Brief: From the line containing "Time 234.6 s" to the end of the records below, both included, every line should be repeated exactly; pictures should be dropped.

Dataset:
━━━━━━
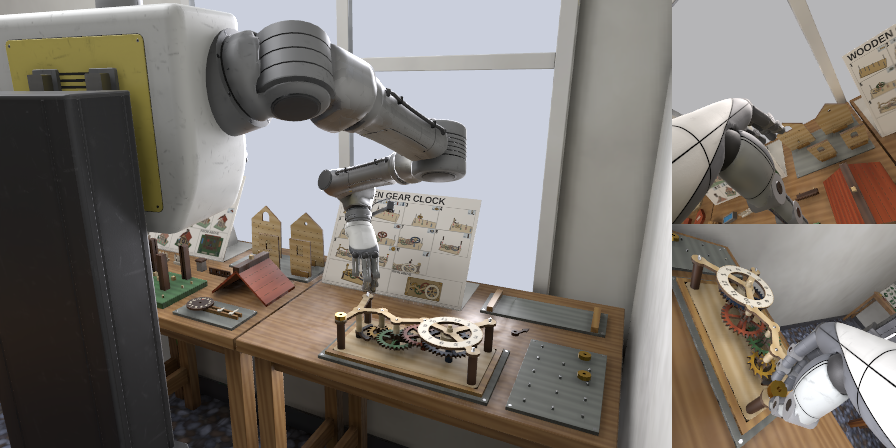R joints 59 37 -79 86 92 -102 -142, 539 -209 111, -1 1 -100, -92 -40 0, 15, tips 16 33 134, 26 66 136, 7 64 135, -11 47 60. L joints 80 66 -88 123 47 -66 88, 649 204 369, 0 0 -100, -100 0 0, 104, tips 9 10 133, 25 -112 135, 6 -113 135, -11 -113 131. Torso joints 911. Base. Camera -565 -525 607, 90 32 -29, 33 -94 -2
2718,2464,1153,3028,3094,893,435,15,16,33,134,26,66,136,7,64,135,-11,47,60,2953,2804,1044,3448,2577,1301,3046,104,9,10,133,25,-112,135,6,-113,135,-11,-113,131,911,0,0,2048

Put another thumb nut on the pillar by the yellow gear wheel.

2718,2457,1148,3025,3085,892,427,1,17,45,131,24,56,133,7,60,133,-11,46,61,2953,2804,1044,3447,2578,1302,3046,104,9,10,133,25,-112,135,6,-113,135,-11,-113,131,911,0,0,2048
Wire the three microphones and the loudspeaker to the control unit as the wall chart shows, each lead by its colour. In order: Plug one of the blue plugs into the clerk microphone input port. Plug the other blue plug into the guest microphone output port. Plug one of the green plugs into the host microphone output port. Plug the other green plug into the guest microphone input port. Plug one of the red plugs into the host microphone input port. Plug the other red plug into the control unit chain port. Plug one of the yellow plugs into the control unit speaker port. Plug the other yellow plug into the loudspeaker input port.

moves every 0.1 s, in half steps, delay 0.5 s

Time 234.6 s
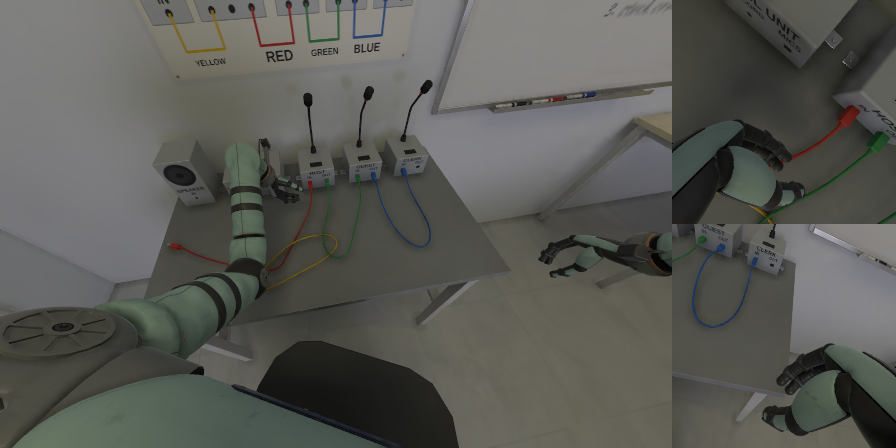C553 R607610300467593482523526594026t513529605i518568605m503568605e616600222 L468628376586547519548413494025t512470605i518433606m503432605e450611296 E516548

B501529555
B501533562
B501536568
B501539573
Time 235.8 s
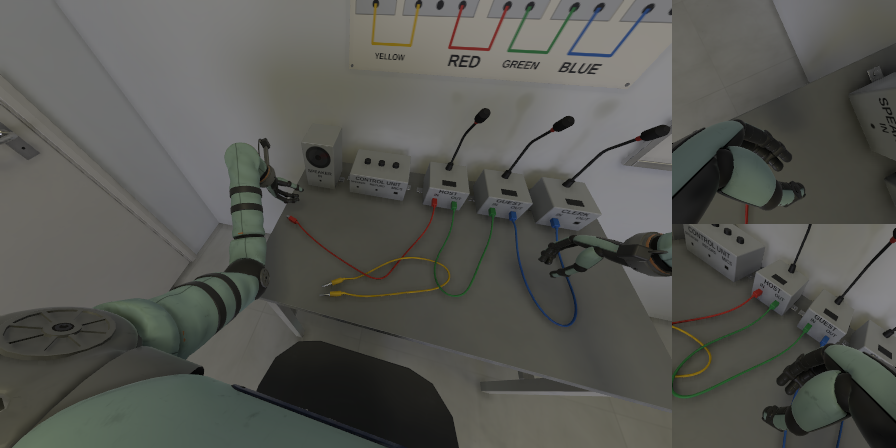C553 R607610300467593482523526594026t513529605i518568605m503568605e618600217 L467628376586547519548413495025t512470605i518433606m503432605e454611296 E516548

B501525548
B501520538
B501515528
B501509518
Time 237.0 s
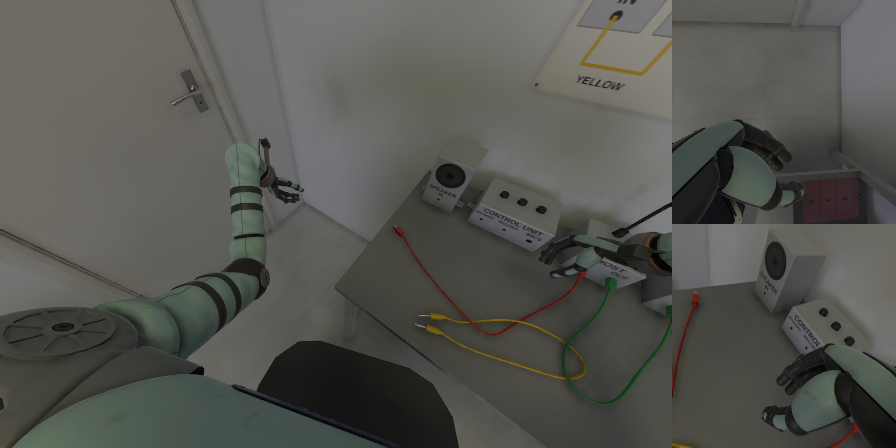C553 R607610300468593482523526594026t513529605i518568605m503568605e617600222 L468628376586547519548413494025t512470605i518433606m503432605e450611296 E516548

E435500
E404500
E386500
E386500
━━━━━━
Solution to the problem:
Time 234.6 s
C553 R607610300467593482523526594026t513529605i518568605m503568605e616600222 L468628376586547519548413494025t512470605i518433606m503432605e450611296 E516548

B501529555
B501533562
B501536568
B501539573
Time 235.8 s
C553 R607610300467593482523526594026t513529605i518568605m503568605e618600217 L467628376586547519548413495025t512470605i518433606m503432605e454611296 E516548

B501525548
B501520538
B501515528
B501509518
Time 237.0 s
C553 R607610300468593482523526594026t513529605i518568605m503568605e617600222 L468628376586547519548413494025t512470605i518433606m503432605e450611296 E516548

E435500
E404500
E386500
E386500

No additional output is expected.